8.  Why Not Standardise the Substrate

   A reader may ask whether this memo should propose a standardised set
   of substrate observables and a standardised reconciliation cascade.
   It does not.  The observables identified above are characteristic of
   POSIX-derived systems running journal-emitting tools, mounting Unix-
   domain sockets, and subscribing to HTTP-streaming event channels,
   substrate that is itself standardised in [POSIX], [RFC8441], and
   similar.  No new substrate standardisation is required for the
   substrate-observation pattern; it composes directly with existing
   substrate.  Where heterogeneous substrate calls for adapter selection
   (a Windows tool's journal location differs from a POSIX tool's), the
   adapter is a tool-private implementation detail, not a wire-format
   negotiation between sessions.

9.  Relation to Prior Art

   This memo's substrate-observation primitive is structurally distinct
   from each of the prior-art families surveyed below.  The contribution
   of this memo is the joint articulation of why each family is, by
   construction, inadequate to the identity-bound-principal cross-tool
   problem the memo describes; it is not a survey for its own sake.

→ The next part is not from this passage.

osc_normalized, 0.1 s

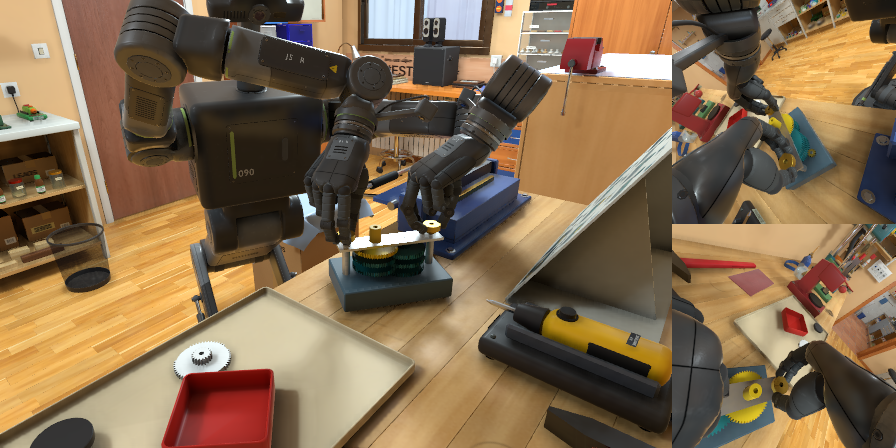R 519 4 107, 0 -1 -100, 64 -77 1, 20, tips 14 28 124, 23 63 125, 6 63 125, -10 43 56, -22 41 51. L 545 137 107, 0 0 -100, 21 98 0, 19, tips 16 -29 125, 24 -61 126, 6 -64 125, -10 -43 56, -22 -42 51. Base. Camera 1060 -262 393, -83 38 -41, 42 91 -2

   Leader-elected consensus PAXOS [RAFT] requires a designated leader,
   explicit coordination messages, and a single canonical log.
   Substrate observation has none of these.

   Conflict-Free Replicated Data Types [CRDT] require a shared mutable
   data structure and commutative merge operations.  Substrate
   observation has neither; the cascade described in Section 5 is non-
   commutative.

   Gossip and epidemic protocols (Demers et al. 1987, [SWIM] and
   successors) require explicit anti-entropy or update messages
   transmitted between nodes on a schedule.  Substrate byproducts are
   not anti-entropy payloads; they are unrelated side-effects.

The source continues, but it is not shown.